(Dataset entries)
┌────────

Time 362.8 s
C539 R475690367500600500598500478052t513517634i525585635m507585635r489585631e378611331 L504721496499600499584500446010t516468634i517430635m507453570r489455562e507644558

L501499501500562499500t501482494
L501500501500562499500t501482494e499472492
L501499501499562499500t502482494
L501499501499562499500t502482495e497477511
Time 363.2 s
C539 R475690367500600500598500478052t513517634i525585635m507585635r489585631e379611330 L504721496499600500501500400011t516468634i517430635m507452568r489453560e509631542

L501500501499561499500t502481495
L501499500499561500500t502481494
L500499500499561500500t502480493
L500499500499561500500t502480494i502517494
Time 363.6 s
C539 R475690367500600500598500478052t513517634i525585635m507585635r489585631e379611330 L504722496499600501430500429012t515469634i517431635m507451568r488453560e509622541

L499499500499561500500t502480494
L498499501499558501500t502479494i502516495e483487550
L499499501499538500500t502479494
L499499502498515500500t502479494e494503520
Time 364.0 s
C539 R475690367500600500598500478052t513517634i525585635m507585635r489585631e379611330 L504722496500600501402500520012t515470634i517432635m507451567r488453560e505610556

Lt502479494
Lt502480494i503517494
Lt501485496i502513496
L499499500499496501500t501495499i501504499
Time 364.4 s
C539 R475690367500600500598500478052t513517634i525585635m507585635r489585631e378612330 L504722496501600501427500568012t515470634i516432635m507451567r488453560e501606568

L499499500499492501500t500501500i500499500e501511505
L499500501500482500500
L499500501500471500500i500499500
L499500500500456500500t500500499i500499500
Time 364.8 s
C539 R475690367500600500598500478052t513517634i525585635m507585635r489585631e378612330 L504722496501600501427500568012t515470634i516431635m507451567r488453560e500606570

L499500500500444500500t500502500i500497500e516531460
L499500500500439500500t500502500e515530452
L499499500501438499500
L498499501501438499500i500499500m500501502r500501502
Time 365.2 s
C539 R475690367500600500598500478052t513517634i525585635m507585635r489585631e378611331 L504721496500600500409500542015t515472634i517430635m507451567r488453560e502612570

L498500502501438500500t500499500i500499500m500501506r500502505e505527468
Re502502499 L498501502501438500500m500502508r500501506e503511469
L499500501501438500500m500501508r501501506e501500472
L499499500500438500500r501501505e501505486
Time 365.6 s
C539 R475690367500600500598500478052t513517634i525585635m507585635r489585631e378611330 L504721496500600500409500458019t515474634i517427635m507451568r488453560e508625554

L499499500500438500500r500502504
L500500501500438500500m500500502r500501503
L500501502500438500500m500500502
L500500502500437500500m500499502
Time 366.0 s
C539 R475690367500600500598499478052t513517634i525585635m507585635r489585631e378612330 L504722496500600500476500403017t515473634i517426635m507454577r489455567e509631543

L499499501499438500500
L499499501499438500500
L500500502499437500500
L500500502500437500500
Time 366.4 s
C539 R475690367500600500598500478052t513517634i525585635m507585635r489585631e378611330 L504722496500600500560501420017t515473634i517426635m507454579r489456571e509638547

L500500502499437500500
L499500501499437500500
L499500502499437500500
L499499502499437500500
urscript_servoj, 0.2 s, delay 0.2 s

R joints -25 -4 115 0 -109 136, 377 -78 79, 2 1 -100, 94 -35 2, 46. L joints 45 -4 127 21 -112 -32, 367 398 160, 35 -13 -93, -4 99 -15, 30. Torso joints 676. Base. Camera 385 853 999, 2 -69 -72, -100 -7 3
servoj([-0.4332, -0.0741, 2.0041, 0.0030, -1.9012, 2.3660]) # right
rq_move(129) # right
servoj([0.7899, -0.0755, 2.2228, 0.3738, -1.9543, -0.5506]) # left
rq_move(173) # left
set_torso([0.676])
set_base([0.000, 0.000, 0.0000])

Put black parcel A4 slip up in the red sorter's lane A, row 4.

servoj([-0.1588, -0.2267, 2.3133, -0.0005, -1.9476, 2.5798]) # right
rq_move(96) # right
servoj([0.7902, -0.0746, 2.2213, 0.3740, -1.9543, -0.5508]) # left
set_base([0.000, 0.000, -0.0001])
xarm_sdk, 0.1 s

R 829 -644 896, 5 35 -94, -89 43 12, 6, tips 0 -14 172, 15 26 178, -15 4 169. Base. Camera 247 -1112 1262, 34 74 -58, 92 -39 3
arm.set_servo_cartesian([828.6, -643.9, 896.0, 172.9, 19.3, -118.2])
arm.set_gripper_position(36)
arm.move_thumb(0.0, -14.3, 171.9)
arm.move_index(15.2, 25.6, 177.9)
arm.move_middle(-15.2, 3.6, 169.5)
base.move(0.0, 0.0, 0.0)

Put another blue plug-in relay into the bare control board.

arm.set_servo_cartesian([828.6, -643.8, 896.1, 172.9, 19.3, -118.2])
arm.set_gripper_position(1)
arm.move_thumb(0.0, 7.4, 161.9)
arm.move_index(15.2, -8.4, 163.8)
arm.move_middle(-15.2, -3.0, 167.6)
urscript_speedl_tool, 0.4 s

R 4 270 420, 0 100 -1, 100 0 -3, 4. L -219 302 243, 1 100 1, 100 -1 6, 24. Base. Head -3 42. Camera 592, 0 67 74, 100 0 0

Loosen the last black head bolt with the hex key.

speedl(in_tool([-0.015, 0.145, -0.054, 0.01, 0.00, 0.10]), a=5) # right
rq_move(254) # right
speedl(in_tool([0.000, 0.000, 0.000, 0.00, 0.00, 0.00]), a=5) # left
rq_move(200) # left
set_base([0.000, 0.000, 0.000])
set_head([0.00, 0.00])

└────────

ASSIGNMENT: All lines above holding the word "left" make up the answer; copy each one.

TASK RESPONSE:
servoj([0.7899, -0.0755, 2.2228, 0.3738, -1.9543, -0.5506]) # left
rq_move(173) # left
servoj([0.7902, -0.0746, 2.2213, 0.3740, -1.9543, -0.5508]) # left
speedl(in_tool([0.000, 0.000, 0.000, 0.00, 0.00, 0.00]), a=5) # left
rq_move(200) # left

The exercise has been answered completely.